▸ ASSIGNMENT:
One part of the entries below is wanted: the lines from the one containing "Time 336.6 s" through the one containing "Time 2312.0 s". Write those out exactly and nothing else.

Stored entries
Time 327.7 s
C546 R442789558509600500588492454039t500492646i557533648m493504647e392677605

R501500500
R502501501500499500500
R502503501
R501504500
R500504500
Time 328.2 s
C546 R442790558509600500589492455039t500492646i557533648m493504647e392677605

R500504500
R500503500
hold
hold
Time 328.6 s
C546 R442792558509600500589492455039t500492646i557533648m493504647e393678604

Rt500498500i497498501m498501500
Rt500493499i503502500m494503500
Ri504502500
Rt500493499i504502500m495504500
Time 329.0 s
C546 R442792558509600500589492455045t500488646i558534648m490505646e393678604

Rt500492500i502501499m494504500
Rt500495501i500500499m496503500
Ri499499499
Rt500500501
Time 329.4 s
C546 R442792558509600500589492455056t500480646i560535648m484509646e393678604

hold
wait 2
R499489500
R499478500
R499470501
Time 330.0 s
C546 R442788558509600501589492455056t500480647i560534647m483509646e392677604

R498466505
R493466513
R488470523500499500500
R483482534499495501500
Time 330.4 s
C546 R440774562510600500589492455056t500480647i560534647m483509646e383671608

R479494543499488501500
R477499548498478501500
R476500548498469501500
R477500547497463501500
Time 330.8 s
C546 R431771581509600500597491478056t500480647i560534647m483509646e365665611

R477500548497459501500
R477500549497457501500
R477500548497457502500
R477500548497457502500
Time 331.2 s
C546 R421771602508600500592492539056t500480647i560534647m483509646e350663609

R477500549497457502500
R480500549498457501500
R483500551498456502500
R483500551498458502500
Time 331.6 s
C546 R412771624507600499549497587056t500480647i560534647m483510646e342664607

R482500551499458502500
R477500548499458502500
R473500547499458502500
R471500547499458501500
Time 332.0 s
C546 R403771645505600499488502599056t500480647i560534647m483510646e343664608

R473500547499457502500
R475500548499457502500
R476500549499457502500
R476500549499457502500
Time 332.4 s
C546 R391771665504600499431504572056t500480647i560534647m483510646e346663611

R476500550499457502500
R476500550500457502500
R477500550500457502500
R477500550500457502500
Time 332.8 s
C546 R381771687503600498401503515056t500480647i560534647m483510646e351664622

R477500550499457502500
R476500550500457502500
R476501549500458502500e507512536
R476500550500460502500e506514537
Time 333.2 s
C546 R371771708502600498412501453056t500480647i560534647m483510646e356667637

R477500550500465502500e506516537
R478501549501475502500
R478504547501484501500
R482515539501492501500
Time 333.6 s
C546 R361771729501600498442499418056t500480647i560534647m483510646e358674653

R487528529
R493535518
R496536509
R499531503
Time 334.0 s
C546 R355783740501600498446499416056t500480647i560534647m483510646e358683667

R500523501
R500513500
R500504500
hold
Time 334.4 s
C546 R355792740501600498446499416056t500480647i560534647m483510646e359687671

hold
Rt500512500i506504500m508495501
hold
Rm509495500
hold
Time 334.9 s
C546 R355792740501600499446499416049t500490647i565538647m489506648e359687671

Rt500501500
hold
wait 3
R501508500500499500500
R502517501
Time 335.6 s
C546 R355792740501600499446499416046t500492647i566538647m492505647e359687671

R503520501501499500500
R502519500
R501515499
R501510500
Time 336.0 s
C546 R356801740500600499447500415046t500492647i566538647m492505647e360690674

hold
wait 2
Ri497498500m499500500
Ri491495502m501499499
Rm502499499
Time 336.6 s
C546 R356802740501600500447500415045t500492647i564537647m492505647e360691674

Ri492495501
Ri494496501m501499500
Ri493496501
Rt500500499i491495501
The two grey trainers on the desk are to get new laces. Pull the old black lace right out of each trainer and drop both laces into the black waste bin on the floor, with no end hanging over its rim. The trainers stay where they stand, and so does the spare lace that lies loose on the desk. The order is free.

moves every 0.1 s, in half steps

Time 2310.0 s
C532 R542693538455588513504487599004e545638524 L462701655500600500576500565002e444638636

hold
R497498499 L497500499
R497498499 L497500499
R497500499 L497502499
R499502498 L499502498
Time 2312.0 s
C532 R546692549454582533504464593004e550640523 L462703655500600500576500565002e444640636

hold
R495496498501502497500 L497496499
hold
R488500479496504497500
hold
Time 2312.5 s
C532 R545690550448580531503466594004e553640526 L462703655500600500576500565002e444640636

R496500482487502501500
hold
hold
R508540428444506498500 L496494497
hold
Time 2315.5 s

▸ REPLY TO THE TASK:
Time 336.6 s
C546 R356802740501600500447500415045t500492647i564537647m492505647e360691674

Ri492495501
Ri494496501m501499500
Ri493496501
Rt500500499i491495501
The two grey trainers on the desk are to get new laces. Pull the old black lace right out of each trainer and drop both laces into the black waste bin on the floor, with no end hanging over its rim. The trainers stay where they stand, and so does the spare lace that lies loose on the desk. The order is free.

moves every 0.1 s, in half steps

Time 2310.0 s
C532 R542693538455588513504487599004e545638524 L462701655500600500576500565002e444638636

hold
R497498499 L497500499
R497498499 L497500499
R497500499 L497502499
R499502498 L499502498
Time 2312.0 s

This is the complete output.